A pessoa que não lê, mal fala, mal ouve, mal vê. (Malba Tahan)

quinta-feira, 6 de maio de 2010

Políticas públicas e as três virtudes a cultivar.

O ano de 2009 foi marcado por uma série de pré-conferências e conferências por todo o país, preconizando um momento impar para a participação social no alinhavo das políticas públicas nos diversos setores de atuação do estado brasileiro. A condução de eventos dessa magnitude exigiu uma organização que desse conta da amplitude de um país como o Brasil, levando em conta os setores participantes de cada um dos encontros e seus temas relativos. À parte as críticas pontuais, dos exageros e dos percalços na movimentação de milhares de pessoas e demandas, o saldo foi de uma participação efetiva naquilo que poderíamos chamar de gestão participativa das políticas públicas no Brasil.
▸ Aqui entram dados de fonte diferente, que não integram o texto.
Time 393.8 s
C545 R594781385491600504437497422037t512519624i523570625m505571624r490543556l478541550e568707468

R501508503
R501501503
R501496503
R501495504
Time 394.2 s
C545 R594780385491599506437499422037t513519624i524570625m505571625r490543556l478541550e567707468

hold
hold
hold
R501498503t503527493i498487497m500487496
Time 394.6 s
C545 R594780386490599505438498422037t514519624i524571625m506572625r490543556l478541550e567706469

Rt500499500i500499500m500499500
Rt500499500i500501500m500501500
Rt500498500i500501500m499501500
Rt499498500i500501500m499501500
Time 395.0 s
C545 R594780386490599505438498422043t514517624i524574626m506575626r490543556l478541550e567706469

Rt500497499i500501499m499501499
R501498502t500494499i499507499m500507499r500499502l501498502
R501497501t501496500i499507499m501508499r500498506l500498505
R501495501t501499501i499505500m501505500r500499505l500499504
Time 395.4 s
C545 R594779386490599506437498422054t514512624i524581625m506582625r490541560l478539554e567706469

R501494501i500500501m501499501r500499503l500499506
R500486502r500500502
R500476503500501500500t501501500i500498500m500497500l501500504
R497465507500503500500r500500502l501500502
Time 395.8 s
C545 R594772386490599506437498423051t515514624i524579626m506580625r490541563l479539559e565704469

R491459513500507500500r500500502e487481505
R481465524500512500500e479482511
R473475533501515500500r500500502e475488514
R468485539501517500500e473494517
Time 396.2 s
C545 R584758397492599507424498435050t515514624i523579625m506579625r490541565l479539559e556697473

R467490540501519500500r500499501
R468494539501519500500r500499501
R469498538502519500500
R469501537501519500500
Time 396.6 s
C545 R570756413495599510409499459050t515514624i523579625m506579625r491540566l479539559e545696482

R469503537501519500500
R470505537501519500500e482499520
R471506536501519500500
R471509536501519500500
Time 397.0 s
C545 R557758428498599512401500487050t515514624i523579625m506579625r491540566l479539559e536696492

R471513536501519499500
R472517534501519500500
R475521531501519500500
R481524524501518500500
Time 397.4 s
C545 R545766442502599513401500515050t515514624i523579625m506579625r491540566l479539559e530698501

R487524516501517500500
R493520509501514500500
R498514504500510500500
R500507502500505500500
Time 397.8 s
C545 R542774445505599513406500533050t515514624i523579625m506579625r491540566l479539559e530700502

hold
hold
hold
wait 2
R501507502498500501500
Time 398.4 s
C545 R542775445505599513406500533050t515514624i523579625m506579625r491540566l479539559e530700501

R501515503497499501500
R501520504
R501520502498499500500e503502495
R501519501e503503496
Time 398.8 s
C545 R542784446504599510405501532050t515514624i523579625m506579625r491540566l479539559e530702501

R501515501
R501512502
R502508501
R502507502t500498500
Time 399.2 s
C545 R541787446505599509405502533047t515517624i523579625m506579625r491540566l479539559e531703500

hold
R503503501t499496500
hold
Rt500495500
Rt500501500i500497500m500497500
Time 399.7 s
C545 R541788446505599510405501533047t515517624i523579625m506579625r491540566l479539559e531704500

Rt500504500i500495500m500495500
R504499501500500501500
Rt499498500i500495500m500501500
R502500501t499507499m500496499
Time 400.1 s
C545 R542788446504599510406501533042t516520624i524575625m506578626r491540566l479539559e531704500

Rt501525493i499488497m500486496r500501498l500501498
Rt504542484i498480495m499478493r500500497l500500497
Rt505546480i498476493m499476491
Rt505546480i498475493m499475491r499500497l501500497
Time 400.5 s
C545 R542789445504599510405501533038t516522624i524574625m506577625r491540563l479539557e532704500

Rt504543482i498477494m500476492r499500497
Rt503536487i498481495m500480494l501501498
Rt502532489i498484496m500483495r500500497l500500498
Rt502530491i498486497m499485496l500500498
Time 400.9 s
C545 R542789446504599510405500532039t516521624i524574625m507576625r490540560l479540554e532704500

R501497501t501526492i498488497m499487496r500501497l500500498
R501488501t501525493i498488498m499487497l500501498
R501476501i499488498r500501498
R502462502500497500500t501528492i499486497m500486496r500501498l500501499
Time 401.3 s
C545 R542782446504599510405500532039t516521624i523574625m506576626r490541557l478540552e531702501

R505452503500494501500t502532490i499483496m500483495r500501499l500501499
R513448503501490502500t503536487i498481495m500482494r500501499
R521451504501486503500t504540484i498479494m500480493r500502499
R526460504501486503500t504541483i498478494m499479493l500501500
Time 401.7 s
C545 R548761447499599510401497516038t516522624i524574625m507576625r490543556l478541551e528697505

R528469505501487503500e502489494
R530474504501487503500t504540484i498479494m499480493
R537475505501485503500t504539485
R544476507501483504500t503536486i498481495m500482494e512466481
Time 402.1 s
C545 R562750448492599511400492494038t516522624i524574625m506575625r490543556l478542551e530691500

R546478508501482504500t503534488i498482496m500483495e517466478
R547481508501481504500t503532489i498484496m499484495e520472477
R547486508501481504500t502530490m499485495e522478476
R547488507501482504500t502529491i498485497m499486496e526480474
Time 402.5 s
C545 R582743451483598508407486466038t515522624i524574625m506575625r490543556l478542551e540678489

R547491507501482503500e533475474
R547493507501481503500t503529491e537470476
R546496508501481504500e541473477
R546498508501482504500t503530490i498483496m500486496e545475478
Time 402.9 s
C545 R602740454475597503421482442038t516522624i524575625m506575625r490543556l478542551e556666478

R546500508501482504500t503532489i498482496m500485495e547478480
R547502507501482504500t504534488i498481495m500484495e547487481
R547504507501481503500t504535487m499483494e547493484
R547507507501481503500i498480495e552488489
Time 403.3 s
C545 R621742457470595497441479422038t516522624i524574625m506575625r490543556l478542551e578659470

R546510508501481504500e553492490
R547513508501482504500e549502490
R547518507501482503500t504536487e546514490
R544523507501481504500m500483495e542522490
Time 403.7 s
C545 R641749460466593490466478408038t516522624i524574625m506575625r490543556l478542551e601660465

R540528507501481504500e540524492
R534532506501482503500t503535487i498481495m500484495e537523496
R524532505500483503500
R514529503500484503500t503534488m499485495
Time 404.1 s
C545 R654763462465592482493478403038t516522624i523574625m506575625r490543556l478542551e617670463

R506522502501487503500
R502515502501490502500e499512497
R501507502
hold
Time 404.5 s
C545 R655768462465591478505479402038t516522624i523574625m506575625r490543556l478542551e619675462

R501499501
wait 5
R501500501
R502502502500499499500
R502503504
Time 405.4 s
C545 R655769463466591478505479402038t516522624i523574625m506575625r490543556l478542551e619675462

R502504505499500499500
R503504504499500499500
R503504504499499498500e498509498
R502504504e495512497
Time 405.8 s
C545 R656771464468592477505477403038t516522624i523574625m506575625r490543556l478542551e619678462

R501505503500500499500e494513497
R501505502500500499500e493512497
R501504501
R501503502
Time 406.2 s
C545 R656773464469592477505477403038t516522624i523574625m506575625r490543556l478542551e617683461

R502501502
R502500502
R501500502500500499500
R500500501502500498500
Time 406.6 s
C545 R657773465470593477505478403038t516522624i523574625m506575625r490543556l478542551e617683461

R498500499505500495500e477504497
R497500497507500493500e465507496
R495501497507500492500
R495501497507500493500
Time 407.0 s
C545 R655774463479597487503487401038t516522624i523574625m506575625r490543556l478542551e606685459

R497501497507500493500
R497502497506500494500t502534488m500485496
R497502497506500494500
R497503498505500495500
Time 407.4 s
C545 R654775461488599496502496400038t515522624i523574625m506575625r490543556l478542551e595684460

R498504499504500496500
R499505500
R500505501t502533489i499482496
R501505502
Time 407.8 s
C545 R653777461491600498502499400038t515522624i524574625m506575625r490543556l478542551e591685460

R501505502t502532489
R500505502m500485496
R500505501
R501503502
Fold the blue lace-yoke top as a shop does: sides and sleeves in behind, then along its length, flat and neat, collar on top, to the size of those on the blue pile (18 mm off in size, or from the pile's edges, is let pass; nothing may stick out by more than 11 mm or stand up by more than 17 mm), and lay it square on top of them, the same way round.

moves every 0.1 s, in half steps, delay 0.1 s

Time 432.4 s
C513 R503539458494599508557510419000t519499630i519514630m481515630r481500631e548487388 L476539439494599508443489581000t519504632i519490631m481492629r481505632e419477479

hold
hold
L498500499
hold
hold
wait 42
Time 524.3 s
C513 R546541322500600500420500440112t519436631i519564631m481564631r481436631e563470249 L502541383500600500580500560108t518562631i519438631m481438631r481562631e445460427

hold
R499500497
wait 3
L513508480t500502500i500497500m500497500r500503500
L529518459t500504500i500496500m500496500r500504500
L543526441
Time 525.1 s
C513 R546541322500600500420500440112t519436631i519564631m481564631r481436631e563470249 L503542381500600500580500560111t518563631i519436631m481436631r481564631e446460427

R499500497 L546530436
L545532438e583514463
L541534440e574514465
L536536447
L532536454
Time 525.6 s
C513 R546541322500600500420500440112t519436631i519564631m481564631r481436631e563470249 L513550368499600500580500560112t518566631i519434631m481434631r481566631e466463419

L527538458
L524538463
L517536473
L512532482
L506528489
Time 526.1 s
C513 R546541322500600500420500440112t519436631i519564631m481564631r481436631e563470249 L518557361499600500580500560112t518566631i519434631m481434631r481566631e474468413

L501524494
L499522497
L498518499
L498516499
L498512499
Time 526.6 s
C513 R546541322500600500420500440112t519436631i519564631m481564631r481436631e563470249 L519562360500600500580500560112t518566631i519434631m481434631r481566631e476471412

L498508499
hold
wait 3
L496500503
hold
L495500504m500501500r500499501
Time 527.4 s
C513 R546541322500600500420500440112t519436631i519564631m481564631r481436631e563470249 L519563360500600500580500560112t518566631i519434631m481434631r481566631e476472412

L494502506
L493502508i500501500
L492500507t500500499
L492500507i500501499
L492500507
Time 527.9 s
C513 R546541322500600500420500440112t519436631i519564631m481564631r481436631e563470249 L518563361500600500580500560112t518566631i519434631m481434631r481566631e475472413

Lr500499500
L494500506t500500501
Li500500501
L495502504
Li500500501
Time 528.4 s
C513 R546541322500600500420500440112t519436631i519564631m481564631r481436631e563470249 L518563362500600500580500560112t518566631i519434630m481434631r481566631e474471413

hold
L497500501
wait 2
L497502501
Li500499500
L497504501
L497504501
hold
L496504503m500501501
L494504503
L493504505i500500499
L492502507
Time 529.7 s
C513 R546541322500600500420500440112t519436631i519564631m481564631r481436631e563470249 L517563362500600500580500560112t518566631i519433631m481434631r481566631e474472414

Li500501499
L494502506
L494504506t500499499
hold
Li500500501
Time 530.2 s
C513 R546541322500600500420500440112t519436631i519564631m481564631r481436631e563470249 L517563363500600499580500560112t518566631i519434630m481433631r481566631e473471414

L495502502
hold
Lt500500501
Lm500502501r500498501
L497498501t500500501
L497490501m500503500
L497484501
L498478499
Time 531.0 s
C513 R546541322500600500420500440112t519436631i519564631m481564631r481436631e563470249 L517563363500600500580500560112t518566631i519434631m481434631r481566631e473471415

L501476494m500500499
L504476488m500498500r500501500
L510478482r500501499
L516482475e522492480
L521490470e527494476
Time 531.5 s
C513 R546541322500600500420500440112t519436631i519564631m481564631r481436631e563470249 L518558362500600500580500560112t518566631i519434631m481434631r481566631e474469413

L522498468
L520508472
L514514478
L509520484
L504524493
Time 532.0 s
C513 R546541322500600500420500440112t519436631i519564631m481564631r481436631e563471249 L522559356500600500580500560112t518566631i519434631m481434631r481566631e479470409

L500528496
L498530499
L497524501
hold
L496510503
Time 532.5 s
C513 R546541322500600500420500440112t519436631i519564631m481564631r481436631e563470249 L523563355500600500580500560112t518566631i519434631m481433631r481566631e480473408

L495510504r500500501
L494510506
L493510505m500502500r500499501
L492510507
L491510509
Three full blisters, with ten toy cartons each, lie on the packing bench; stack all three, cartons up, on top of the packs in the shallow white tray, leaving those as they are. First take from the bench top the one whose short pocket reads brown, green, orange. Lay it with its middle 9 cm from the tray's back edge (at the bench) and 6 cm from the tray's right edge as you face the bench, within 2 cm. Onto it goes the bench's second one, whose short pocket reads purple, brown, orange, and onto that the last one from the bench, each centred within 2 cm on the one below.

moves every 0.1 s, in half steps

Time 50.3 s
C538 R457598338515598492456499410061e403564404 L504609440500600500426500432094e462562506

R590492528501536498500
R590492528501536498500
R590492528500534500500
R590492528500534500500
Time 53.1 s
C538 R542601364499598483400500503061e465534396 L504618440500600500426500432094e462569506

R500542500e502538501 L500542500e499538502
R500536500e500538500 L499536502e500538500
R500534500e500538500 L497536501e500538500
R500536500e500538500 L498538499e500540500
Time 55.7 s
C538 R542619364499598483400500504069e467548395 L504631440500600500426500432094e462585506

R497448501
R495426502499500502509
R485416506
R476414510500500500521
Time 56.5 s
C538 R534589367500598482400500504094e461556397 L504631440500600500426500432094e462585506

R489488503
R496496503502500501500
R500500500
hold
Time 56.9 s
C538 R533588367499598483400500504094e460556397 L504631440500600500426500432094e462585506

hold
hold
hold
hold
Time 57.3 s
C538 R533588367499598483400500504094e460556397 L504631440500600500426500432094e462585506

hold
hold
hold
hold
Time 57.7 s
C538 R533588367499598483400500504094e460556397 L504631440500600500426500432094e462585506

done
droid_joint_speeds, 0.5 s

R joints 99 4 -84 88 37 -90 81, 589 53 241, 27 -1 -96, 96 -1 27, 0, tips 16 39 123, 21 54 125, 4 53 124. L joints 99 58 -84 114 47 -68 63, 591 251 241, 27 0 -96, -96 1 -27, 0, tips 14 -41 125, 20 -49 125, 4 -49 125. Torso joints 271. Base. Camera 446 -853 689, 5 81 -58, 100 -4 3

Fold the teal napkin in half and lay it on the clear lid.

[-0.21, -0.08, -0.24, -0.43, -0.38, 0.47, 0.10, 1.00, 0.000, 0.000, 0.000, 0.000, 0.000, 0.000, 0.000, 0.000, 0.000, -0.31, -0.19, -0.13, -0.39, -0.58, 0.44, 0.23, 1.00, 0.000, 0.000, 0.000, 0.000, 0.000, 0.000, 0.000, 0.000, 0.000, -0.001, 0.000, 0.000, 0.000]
Para quem achar que isso pouco, basta lembrar que somos um país com uma herança autoritária, advinda das estruturas oligárquicas e escravocratas que sobreviveram ao fim do Império e suas mazelas. Mesmo na República, vamos encontrar práticas e discursos referentes à velha e rançosa observação de que as camadas populares incomodam mais do que contribuem nos processos decisórios. Os esforços de eventos dessa natureza e fazer cair por terra tais práticas e discursos. E aqui aparece uma primeira virtude dos participantes deste processo: a paciência. Paciência para lidar com as diferenças, tão ricas neste país marcado pela imigração, pela desigualdade de classes, por matizes autoritárias nas relações de gênero, pela escravidão, mas também pelos esforços de esvaziamento sistemático das pré-conferências e conferências, motivadas pelos setores pouco interessados em mudanças que alterem as zonas de conforto ocupadas há muito tempo. Virtude que mostrou os seus resultados: a maior participação popular da história do país em termos relativos e absolutos. Vamos nos lembrar que no Império e por boa parte da República, a população não participava diretamente das escolhas e das decisões importantes do país. Quadro que os movimentos sociais foram conquistando à duras penas ao longo da história deste país, com sucessos nem sempre duradouros.

A segunda virtude emana de um passo mais efetivo na direção da democracia: a prudência. A prudência para não confiar nos velhos moldes da política no Brasil, feita por representantes desconectados do lugar social que dizem representar, mas bem afinados com os interesses que representam. Os povos indígenas, as mulheres, os homossexuais, os grupos afrodescendentes, as populações ribeirinhas, falaram por si. Política trazida para a participação de cada um como cidadão, independente de sua origem étnica, da posição social, do credo religioso, da opção sexual. Não deixar outros falarem por nós foi um dos pontos positivos das conferências e pré-conferências que ocorreram em praticamente todo o território nacional em pelo menos uma de suas modalidades (Educação, cultura, água e meio ambiente, trânsito, cidades, infância e adolescência, igualdade racial, segurança pública, para dar alguns exemplos).

Por fim, a terceira virtude desses encontros da cidadania foi a persistência, para compreender que muitas vezes é preciso bater várias vezes numa mesma porta. Mas bater com as próprias mãos e com toda a dignidade que as reivindicações exigem. O que em outros tempos era caso de polícia, punido com repressão aos seus atores, virou força política na mesa em que todos os jogadores tinham o mesmo peso. Ao menos lutaram para se fazer ouvir sem medo do silenciamento.

É muito cedo para medir os resultados de toda essa mobilização e deste movimento participativo. Mas que tenhamos como horizonte as virtudes que emanaram deste momento histórico. As mesmas forças que se fizeram presentes ( ou se ausentaram de forma proposital, como na conferência da Comunicação) podem ficar esperando para retomar espeços e posições. Neste sentido, a paciência, a prudência e a persistência não devem ser deixadas de lado pelos atores sociais, já que “ tudo que é sólido, desmancha no ar”.